Know your data?

Recently I was reminded of some work we did a number of years ago. It involved a large research database, painstakingly collected over 20 years. The data was defined across a number of specialisations within a single clinical domain and represented in 83 data dictionaries stored in an Excel spreadsheet.

Data was collected based on a series of questionnaires, and we were told that successive data custodians had, true to human nature, made slight tweaks and updates to the questionnaires on multiple occasions. The data collected was actually evolving!
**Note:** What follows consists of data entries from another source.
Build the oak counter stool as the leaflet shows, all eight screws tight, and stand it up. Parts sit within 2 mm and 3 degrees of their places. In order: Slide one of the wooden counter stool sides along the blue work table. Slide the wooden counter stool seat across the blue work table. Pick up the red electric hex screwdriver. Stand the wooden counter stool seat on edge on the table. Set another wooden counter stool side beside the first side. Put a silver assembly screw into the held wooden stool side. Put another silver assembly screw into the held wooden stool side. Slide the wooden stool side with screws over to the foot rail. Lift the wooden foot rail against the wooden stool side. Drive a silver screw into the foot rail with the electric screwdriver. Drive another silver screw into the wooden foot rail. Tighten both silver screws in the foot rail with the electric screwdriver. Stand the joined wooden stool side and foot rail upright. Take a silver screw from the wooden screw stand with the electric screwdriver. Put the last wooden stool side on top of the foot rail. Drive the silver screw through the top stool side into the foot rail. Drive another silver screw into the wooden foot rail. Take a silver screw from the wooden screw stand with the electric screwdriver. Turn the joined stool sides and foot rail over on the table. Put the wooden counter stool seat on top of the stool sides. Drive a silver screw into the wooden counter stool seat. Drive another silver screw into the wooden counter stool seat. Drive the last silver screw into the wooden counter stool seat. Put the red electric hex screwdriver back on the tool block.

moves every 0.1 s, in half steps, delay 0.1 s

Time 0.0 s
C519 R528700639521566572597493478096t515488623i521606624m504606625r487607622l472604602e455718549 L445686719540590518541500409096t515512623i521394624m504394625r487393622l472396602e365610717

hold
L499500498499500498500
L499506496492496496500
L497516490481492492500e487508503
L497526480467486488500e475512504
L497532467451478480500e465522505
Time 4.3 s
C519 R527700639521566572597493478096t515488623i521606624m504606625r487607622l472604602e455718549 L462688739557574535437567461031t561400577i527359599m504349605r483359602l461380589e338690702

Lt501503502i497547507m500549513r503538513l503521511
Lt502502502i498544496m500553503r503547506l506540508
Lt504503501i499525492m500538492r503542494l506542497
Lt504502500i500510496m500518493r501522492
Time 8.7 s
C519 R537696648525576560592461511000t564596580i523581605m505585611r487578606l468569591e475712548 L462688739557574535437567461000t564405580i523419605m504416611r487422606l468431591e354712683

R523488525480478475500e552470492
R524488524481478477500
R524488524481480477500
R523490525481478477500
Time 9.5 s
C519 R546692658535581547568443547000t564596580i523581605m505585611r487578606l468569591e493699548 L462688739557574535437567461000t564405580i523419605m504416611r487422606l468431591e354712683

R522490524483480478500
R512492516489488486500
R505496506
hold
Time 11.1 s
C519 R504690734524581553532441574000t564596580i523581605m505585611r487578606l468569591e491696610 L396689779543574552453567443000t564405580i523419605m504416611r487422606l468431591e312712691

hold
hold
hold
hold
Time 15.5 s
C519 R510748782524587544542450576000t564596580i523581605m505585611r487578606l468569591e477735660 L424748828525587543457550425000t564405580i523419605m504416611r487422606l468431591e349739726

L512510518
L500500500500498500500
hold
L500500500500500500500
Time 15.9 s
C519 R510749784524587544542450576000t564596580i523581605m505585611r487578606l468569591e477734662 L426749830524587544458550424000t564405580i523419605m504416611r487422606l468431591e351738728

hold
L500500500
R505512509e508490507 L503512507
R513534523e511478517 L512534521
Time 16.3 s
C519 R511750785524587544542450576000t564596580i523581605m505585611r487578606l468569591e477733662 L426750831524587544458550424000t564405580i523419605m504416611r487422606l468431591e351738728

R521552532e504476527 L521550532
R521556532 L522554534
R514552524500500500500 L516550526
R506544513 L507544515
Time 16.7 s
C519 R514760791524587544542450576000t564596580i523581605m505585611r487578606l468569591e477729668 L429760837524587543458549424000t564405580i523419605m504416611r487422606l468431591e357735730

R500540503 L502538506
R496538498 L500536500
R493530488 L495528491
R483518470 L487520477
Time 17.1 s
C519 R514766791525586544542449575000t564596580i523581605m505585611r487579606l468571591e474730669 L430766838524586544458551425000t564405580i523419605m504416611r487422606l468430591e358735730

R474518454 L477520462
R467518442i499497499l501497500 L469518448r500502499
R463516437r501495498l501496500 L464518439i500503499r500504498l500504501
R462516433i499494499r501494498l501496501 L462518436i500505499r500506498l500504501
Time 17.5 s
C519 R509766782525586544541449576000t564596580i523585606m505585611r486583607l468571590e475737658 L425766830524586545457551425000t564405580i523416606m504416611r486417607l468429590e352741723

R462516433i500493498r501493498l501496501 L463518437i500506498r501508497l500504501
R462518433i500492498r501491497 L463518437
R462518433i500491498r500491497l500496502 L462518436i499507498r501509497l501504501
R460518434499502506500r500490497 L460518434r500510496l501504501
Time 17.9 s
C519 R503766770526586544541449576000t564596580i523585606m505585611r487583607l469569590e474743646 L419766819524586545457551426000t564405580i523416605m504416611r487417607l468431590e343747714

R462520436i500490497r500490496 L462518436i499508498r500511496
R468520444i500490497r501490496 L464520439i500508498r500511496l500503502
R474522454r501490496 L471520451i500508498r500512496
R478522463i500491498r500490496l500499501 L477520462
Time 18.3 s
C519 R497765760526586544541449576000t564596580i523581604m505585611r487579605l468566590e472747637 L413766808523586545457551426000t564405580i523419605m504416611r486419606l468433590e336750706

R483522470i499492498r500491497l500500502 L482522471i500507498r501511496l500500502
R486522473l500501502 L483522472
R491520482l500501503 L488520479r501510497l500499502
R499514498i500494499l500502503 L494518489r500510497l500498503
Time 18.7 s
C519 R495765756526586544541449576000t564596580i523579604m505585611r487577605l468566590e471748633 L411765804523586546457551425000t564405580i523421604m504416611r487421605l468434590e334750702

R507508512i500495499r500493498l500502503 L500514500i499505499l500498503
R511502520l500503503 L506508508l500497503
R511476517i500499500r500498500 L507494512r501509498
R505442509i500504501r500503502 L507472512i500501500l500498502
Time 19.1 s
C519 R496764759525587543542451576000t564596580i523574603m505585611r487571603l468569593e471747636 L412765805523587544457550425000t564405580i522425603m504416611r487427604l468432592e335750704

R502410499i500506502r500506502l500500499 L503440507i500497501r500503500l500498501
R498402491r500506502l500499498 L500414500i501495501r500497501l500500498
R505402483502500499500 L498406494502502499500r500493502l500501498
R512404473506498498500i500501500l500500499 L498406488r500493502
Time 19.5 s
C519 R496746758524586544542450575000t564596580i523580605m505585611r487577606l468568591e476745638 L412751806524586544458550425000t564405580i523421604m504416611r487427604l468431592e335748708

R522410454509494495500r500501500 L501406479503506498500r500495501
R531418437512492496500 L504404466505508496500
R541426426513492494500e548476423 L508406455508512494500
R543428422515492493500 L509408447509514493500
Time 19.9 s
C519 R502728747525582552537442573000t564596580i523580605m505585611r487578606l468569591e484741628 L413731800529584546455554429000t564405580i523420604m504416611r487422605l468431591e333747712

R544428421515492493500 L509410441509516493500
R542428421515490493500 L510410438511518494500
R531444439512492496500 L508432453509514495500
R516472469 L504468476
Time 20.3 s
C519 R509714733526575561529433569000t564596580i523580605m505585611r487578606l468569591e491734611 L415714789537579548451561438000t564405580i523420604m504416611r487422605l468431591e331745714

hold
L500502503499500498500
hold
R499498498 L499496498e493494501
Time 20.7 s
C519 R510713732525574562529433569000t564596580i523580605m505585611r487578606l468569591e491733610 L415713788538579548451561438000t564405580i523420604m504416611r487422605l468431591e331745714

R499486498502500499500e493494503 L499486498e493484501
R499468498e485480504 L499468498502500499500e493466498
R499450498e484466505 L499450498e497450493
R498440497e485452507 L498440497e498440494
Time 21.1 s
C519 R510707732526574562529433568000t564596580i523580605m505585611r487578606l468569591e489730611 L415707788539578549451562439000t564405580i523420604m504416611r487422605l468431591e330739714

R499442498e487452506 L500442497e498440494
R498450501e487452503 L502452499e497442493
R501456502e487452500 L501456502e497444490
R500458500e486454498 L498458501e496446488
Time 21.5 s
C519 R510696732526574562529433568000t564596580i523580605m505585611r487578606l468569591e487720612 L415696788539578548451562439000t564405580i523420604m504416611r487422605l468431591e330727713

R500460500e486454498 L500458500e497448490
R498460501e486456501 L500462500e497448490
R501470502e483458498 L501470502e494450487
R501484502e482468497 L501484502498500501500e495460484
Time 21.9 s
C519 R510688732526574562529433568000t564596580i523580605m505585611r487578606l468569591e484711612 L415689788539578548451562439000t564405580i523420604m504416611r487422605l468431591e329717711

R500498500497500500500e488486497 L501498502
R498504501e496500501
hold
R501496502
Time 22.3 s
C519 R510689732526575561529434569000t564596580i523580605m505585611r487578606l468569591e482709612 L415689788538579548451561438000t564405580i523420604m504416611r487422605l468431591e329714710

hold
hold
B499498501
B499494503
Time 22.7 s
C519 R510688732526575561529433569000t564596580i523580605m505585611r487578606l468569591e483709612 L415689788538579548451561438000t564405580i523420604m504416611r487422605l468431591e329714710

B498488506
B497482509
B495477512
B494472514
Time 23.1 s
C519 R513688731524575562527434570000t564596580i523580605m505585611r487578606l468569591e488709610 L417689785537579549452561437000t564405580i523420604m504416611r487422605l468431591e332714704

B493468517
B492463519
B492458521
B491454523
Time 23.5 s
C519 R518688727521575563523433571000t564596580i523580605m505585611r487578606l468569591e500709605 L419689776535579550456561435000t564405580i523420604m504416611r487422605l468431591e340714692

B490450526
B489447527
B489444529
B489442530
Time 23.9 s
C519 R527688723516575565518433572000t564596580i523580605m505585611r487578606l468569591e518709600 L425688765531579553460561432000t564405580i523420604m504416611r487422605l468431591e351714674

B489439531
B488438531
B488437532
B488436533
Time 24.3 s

The only way to view the data was to open each of the 83 spreadsheets, painstakingly, one by one.

We were engaged to create archetypes to represent both the legacy data and the data that the research organisation wished to standardise to take forward.

So the activity of converting these data dictionaries - firstly to archetypes for each clinical concept, and then representing each data dictionary as a template - resulting in considerable insight into the quality and scope of the data that hadn't been available previously.

For example, the mind map below is an aggregation of the various ways that questions were asked about the topic of smoking.

SmokingInterestingly, what it showed was that no one individual in the organisation had full oversight of the detailed data in all of the data dictionaries.The development of the archetypes effectively provided a cross section of the data focusing on commonality at a clinical concept level and revealed insights into the whole data collection that was a major surprise to the research organisation. It triggered an internal review and major revision of their data.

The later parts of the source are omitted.